Offered by Jill Reich, Dean of the Faculty, on May 5, 2008
Today we honor Joyce Seligman on the occasion of her retirement from the College. As the founding director of the Writing Workshop and a lecturer in writing, Joyce touched the writing lives of a generation of Bates students. By my estimate, Joyce and her fellow writing specialists at the Writing Workshop have offered guided instruction in writing to more than 13,000 Batesies over that last 27 years. In so doing, Joyce and her colleagues have given our students new perspectives on thinking, on honing ideas, crafting persuasive arguments, defending conclusions, and organizing their mastery of a subject.

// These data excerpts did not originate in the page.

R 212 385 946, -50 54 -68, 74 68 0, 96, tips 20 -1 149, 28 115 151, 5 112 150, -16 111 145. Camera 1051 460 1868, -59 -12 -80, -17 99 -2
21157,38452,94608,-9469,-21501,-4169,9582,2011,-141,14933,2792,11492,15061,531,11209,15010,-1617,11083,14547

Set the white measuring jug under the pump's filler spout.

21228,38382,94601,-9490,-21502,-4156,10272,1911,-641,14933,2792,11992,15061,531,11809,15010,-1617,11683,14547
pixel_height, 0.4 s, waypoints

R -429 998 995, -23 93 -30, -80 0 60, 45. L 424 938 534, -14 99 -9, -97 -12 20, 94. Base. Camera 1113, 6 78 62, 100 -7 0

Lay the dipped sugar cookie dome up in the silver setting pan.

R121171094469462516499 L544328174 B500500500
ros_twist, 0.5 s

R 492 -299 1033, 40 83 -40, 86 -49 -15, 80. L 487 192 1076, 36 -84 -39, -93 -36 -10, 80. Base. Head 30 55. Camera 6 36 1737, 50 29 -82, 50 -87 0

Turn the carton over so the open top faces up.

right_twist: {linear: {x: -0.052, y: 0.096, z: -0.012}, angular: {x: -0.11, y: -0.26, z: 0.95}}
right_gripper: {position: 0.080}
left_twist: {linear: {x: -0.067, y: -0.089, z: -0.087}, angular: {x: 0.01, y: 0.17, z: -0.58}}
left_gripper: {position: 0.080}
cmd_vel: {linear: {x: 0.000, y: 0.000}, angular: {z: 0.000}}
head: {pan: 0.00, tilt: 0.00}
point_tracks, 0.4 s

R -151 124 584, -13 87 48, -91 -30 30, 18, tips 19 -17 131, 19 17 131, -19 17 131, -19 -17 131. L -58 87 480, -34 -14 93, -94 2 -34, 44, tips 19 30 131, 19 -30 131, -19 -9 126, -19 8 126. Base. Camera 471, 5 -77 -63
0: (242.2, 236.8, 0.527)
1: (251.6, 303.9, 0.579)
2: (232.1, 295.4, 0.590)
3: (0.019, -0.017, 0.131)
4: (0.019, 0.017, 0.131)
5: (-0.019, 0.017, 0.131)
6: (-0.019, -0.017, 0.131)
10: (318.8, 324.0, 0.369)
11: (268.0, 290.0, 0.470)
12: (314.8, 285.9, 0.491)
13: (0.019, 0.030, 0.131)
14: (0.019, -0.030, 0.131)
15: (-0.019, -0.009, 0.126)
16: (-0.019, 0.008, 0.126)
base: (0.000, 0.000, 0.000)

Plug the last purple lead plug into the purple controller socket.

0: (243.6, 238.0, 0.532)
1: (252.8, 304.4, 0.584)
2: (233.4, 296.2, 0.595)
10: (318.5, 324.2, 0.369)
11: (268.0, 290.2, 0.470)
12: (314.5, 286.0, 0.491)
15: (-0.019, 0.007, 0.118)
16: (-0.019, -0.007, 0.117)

Joyce Seligman works with a student in the Writing Workshop in 1992. Photograph by Frank Siteman.
Working with 13,000 undergraduates on their writing across 35 disciplines is no small feat. As we know, first-year students come to us with a wide range of training and talent as writers. Many have a long road to travel before effective written communication is achieved. By the time they are seniors, our more seasoned thesis writers are able to convey complex ideas in ways that engage the reader, communicate information, and stand up to comparison with master’s-level work. We know that individuals between the ages of 18 and 22 are developing in innumerable ways as they work toward a more nuanced approach to knowledge and integrated thinking: no where is their growth more striking than in their development as writers. And Joyce and her Writing Workshop have been right beside these many students through this process; dedicated to cultivating adults who write well.

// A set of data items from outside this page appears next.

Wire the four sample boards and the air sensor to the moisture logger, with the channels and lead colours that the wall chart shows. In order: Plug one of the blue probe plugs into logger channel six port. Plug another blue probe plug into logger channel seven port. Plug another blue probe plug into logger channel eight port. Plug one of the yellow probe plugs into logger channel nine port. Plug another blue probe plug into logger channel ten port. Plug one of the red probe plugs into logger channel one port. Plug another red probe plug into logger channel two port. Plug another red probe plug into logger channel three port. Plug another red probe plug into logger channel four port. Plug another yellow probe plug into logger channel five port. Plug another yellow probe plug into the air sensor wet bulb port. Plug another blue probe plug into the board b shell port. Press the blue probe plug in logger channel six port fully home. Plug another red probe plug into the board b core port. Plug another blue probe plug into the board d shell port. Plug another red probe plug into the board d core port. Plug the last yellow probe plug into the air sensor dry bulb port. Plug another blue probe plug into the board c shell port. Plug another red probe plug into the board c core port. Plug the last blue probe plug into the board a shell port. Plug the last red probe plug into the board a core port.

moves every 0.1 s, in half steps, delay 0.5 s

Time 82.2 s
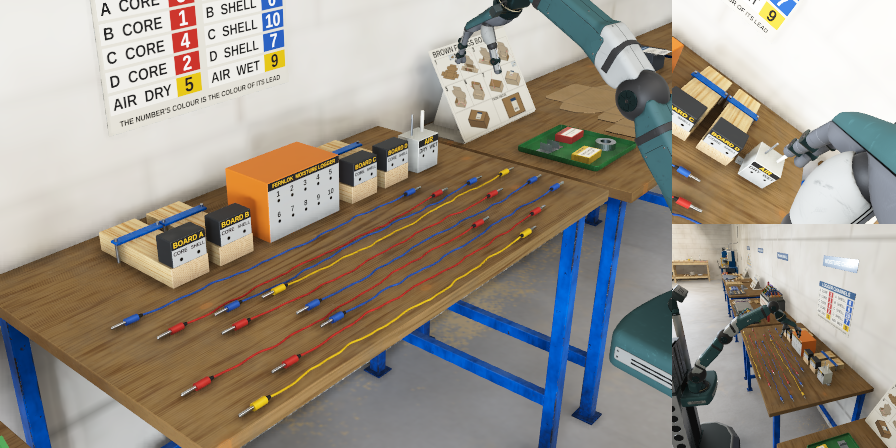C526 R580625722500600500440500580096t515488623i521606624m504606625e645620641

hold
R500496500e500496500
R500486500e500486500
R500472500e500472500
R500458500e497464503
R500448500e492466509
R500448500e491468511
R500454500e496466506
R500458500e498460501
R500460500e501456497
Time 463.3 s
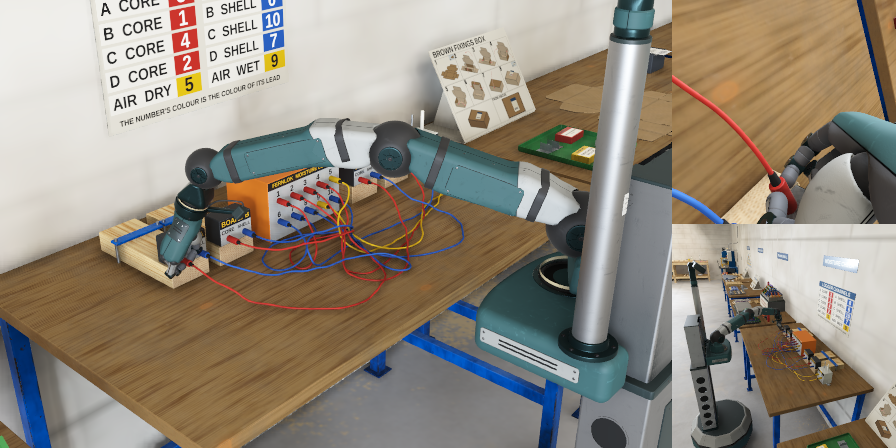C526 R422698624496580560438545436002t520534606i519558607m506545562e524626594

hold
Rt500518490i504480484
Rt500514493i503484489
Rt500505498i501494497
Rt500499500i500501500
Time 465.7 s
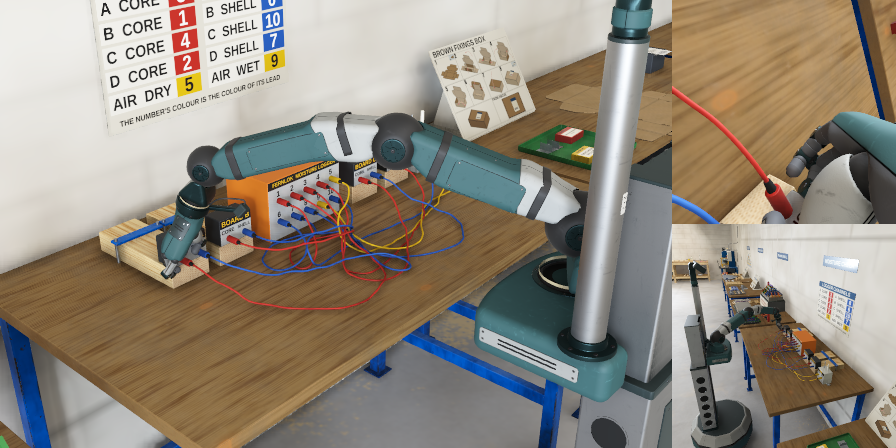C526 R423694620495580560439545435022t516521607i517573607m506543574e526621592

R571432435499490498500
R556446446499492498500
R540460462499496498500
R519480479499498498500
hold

Equally important in her service to the College, Joyce has been for the faculty a perceptive and indispensable resource for how to teach writing — she is a teacher of teachers. From workshops to teaching tips to guidebooks to Web sites, Joyce has helped us all become more effective teachers. She has cultivated a generation of teachers who teach writing well — not only at Bates but nationally through her workshops at professional meetings, her publications and her consultations.

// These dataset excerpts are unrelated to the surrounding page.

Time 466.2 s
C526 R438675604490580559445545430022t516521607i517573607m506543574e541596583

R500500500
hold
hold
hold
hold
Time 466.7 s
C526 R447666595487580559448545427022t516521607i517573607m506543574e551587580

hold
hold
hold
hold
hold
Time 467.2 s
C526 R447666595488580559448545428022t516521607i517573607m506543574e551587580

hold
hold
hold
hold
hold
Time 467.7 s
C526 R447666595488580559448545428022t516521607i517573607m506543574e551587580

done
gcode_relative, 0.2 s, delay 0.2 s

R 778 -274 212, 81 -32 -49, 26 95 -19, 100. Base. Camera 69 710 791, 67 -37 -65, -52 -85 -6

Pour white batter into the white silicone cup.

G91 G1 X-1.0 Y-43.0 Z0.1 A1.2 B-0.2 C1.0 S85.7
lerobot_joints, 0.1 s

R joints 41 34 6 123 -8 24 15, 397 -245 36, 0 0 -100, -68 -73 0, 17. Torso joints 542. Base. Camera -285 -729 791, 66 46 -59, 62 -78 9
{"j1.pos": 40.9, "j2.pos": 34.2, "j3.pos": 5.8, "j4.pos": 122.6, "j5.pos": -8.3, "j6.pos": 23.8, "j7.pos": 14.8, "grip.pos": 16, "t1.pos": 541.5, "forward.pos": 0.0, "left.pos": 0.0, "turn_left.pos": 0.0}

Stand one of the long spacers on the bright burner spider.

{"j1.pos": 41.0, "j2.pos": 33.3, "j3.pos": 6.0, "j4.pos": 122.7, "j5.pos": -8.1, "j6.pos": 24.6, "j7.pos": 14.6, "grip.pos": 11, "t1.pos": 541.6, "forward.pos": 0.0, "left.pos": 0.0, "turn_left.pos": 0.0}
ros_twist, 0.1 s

To Joyce’s legacy—of cultivating excellent writers and excellent teachers of writing — we must add the place of writing at Bates, for writing now holds a central position in the College’s curriculum. The new General Education requirements boldly state that a person educated at Bates must leave the College as an effective and articulate writer, and that attentiveness to writing must be a curricular focus throughout each student’s career. Joyce, in her tireless advocacy of writing as an essential skill of an educated person and in her celebration of the sheer joy of writing, has helped us chart this course for future generations of Bates students.
But, describing Joyce’s work as the founding director of the Writing Workshop at Bates as implementing a program of writing instruction for Bates students, designing faculty development programs to improve the teaching of writing across the curriculum, and collaborating in creating the writing component of the Bates curriculum does not do justice to her hard work and talents. Let’s take a bit deeper look at what it took to get the Writing Workshop up and running by looking at its history in SPACE, always a tricky part of any accomplishment. During Joyce’s first year (1981), the Writing Workshop was in the basement of what is now the Security Building — who knew it even knew it had a basement! Joyce referred to this home as “far away and deep.”
And so, the second year, she moved the Writing Workshop to what is now the Math Lounge in Hathorne. The next year, the Writing Workshop moved to the basement of Hathorne, to a room with no number. Joyce is convinced that this room is now a closet for AV storage. When the elevator was in use, the lights dimmed and when the spring rains came, Joyce and her staff periodically escaped the deluge by moving to the Library. Finally, in 1986, Joyce moved the Writing Workshop to its present home on Campus Avenue where the space accommodated her increasing staff, provided student’s some privacy and ensured a warm and homey place for writing.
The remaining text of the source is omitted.